Ma come, esiste una raccolta firme per un referendum nazionale finalizzato a tagliare gli stipendi dei parlamentari e i media non ne parlano?
La “casta” potente censura tutto? L’informazione non è libera? C’è un complotto dei poteri forti?
A leggere i link virali che vengono diffusi in questi giorni su facebook sembrerebbe proprio così.
Bufala o non bufala?
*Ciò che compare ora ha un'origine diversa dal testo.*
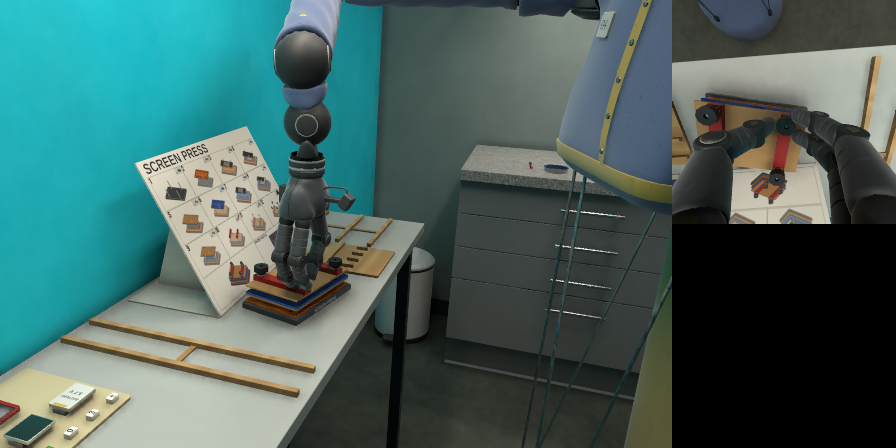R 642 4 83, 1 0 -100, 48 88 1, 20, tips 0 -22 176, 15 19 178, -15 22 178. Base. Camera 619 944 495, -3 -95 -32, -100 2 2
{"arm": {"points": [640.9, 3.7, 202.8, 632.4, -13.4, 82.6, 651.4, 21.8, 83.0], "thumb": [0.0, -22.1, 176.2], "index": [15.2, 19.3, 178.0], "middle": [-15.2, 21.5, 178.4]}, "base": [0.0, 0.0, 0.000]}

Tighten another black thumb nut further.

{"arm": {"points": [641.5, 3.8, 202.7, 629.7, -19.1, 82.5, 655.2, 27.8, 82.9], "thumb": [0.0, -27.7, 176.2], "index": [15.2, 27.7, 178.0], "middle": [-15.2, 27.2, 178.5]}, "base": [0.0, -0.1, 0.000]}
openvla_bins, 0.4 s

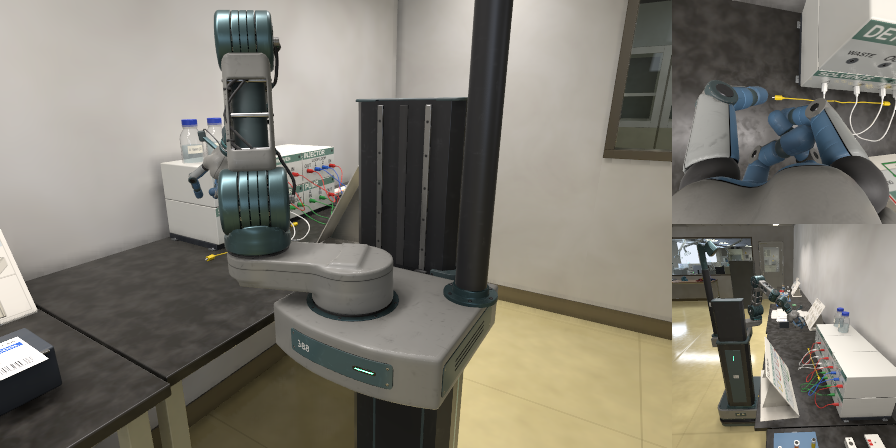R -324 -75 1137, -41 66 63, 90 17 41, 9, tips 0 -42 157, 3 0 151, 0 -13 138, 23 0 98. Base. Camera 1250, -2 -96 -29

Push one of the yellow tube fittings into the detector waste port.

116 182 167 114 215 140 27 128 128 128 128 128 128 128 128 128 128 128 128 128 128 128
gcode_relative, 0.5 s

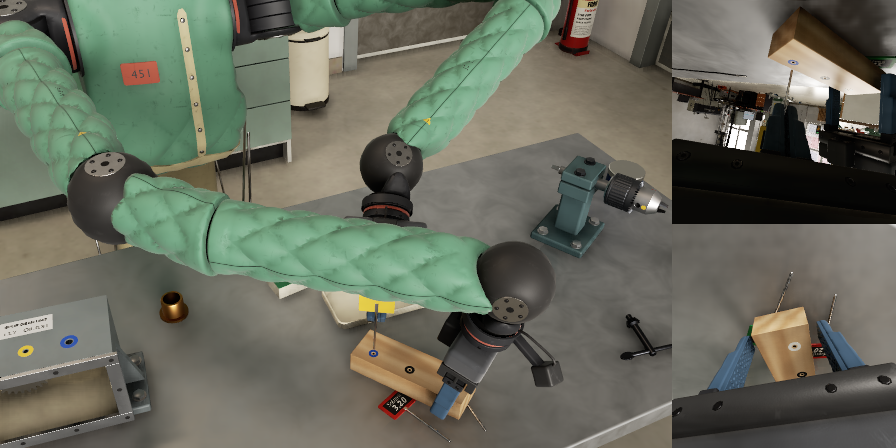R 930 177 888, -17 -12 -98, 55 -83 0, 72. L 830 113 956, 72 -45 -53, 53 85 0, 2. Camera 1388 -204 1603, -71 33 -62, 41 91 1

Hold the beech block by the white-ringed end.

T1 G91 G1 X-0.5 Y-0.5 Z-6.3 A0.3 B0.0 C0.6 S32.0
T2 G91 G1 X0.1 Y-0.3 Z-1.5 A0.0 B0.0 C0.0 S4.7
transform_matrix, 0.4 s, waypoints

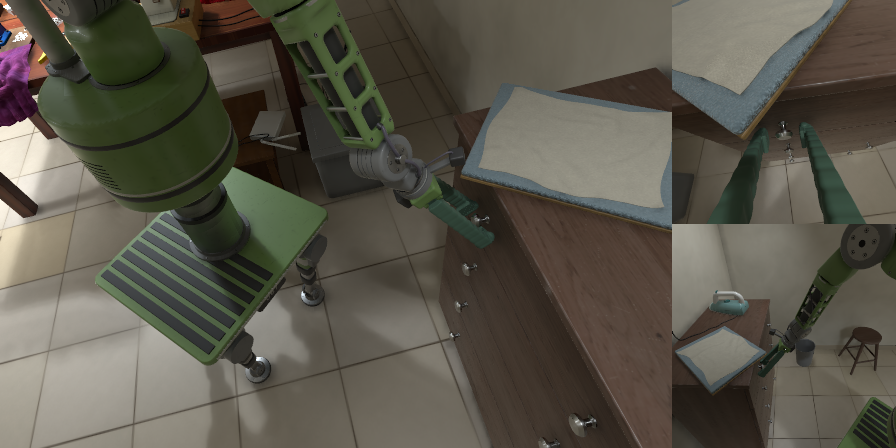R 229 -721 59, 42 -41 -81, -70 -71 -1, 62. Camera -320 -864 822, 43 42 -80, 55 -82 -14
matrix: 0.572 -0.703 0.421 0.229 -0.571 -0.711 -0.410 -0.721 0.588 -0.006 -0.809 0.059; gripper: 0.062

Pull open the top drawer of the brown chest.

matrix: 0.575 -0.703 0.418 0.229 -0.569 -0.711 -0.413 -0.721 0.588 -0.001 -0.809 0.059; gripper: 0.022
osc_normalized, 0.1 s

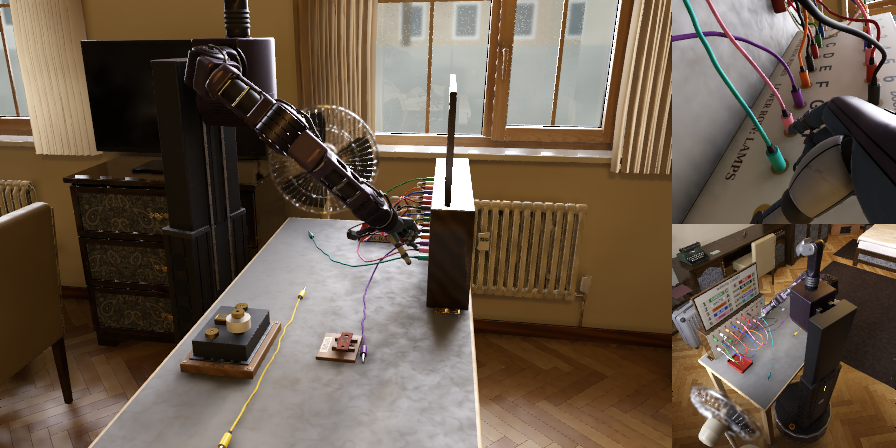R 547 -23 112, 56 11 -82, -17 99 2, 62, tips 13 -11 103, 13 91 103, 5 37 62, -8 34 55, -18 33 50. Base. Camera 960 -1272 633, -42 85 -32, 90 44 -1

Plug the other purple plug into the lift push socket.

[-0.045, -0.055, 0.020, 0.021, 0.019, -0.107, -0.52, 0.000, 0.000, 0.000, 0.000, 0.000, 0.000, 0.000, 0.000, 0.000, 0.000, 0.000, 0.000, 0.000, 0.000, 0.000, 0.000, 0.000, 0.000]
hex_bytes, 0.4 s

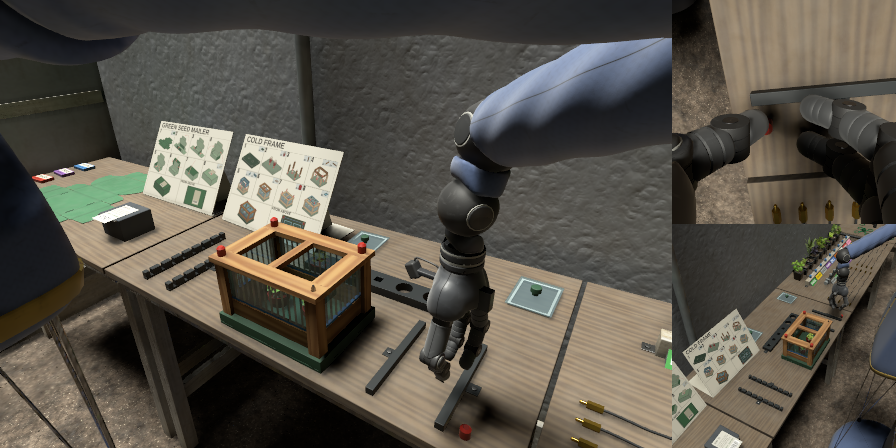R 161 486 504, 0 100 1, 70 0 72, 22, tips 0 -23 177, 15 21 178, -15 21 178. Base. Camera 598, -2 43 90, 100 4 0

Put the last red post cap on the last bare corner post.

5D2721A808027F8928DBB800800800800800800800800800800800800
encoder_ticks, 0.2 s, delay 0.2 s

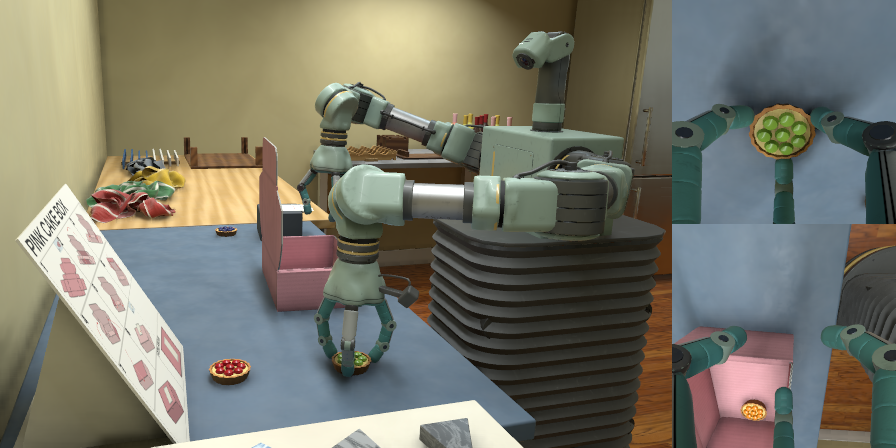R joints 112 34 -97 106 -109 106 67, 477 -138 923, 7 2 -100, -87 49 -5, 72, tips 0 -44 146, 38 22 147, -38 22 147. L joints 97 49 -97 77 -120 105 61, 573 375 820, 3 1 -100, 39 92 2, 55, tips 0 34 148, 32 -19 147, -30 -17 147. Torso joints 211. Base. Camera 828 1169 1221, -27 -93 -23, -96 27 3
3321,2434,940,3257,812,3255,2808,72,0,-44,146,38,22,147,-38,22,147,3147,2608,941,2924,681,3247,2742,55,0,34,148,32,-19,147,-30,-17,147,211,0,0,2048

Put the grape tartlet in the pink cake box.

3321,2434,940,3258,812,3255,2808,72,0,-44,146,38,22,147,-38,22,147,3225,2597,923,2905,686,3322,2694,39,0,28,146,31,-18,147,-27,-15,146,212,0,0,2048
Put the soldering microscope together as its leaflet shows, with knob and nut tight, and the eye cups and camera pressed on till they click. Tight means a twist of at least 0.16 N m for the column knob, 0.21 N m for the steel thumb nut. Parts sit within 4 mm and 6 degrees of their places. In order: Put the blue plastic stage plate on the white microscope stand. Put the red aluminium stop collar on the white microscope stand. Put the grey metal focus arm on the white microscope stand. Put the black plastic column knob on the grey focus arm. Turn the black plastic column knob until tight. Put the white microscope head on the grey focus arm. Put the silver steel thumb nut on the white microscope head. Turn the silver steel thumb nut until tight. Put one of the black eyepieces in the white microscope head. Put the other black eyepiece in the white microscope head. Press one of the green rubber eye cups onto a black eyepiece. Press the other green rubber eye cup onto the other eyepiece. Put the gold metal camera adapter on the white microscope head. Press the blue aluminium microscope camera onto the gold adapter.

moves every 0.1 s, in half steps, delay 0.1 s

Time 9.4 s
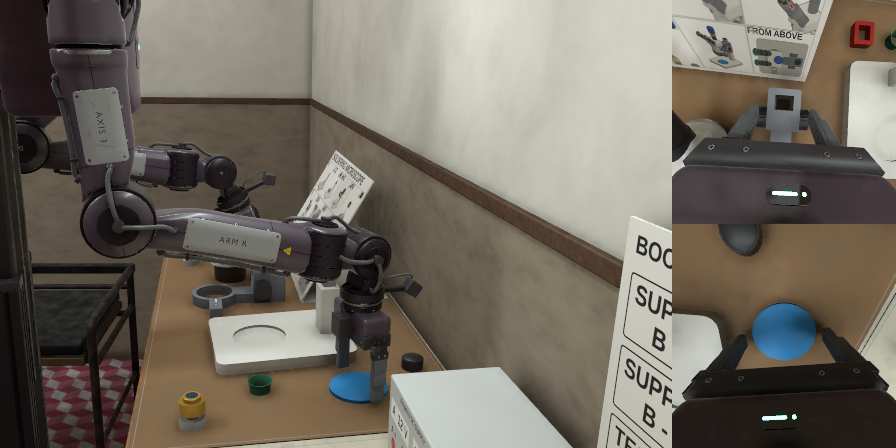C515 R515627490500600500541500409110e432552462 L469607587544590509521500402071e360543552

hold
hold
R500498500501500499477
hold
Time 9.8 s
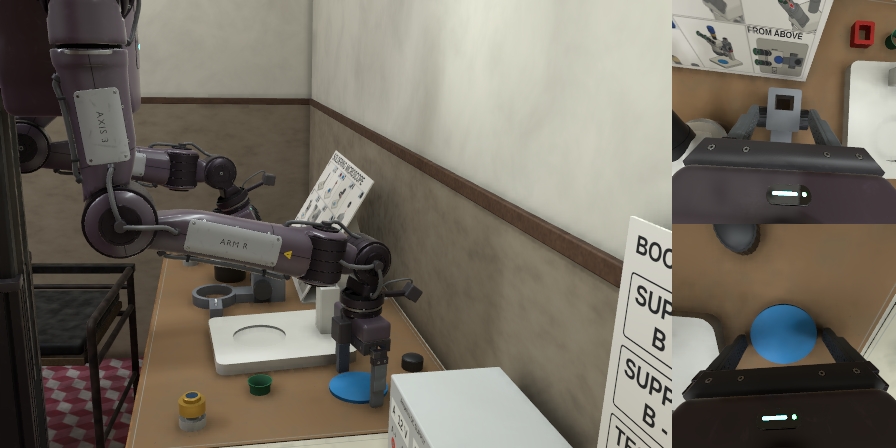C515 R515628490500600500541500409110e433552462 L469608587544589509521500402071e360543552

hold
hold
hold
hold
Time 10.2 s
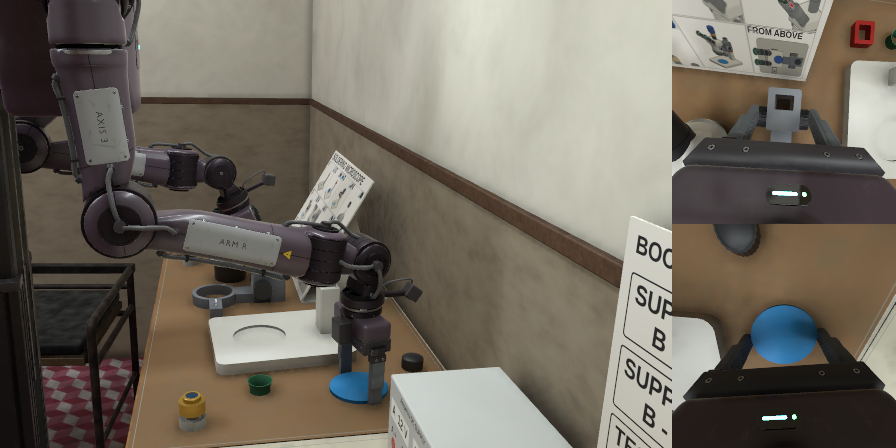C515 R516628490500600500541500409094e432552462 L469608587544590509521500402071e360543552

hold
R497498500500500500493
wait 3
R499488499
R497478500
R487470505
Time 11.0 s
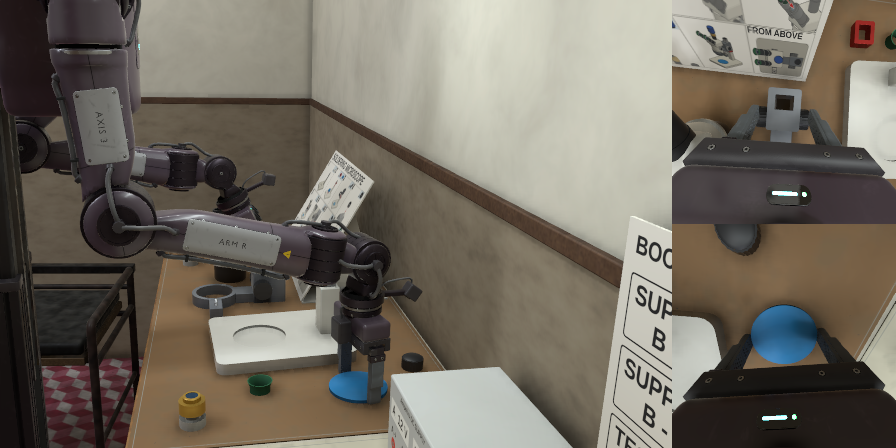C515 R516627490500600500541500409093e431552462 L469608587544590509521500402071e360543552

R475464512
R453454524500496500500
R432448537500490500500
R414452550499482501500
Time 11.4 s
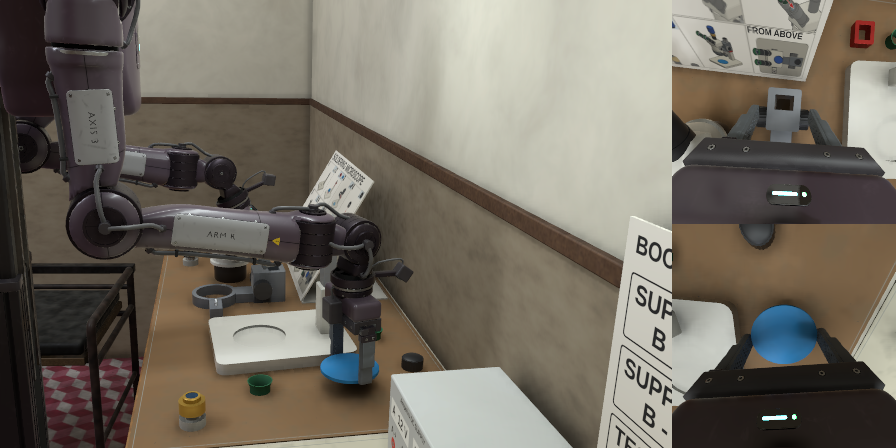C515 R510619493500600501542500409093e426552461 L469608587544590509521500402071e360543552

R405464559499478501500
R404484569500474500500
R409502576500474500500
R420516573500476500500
La domanda sorge spontanea, considerando che nei link diffusi sulla rete esistono precise direttive che istruiscono su come recarsi presso il proprio Comune di residenza e mettere una firma, peccato che chi provi a farlo spesso si senta rispondere dagli impiegati degli uffici comunali “Noi non ne sappiamo proprio nulla”.
Se anche fosse vero che i media “complici della casta” censurano la notizia, l’estenuante tam tam su internet a questo punto dovrebbe aver agevolmente eliminato il problema della “censura”. Quasi tutti gli italiani hanno un pc, molti navigano su facebook, ormai la copertura della notizia dovrebbe aver raggiunto un numero sufficiente di persone per varcare la fatidica quota delle 500.000 firme.
Eppure, questa raccolta firme sembra non esistere. Ma non sui giornali o in tv, proprio nei Comuni di residenza dove i volenterosi cittadini che vogliono abbassare gli stipendi dei parlamentari si recano per chiedere informazioni.
Una bufala quindi. Anzi, no. La proposta di un referendum esiste davvero, ma i promotori sono alquanto disorganizzati, diciamo pure un po’ improvvisati, e non stanno garantendo una copertura sufficiente.
Un complotto dei media? Giornali sotto ricatto? I tentacoli della casta?
Ma neanche per sogno. Semplicemente gli organizzatori si sono raccolti intorno ad un fantomatico partito dal nome “Unione popolare”. E fanno quello che possono, con un impegno un po’ discutibile. Forse desiderano solo un po’ di pubblicità.
Il quesito da loro proposto, però, chiede soltanto l’abolizione dell’articolo 2 della legge 1261 del 1965, il quale stabilisce una diaria per i giorni trascorsi a Roma dai parlamentari durante i lavori di Camera e Senato.
In tutto sono circa 3.500 euro al mese per ogni deputato e senatore: abolendo questa diaria, il risparmio annuo sarebbe di circa 50 milioni di euro.
Molto meno di un costo del referendum stesso.
Il referendum, quindi, non riguarda il taglio delle indennità o degli stipendi netti. Sarebbe incostituzionale.
Ma sarà in ogni caso inammissibile, per un grossolano errore dei promotori:
 l’articolo 31 della legge n. 352 del 25 maggio 1970 stabilisce che “Non può essere depositata richiesta di referendum nell’anno anteriore alla scadenza di una delle due Camere e nei sei mesi successivi alla data di convocazione dei comizi elettorali per l’elezione di una delle Camere medesime”.
Si voterà nel 2013, ergo nel 2012 non possono essere depositate richieste di referendum.
Le firme raccolte, quindi, non serviranno a nulla.
Gli organizzatori hanno comunicato che per ora ne sono state raccolte solo 200.000, ne servirebbero almeno altre 300.000 entro il 26 luglio. Non arriveranno mai, per i problemi organizzativi, non certo per la censura dei “media sotto ricatto”.
Ma anche se dovessero arrivare, sarà tutto inutile.
Agli utenti di facebook che vedranno nella loro home i link che parlano di questo referendum, suggeriamo di non prendersi il disturbo di recarsi in Comune: difficilmente troveranno qualcosa da firmare, quel qualcosa da firmare non riguarda il taglio degli stipendi ma solo una inutile diaria, e inoltre questo referendum non ci sarà mai.
Se si vuole dare la colpa ai “poteri forti” o ai media, si faccia pure.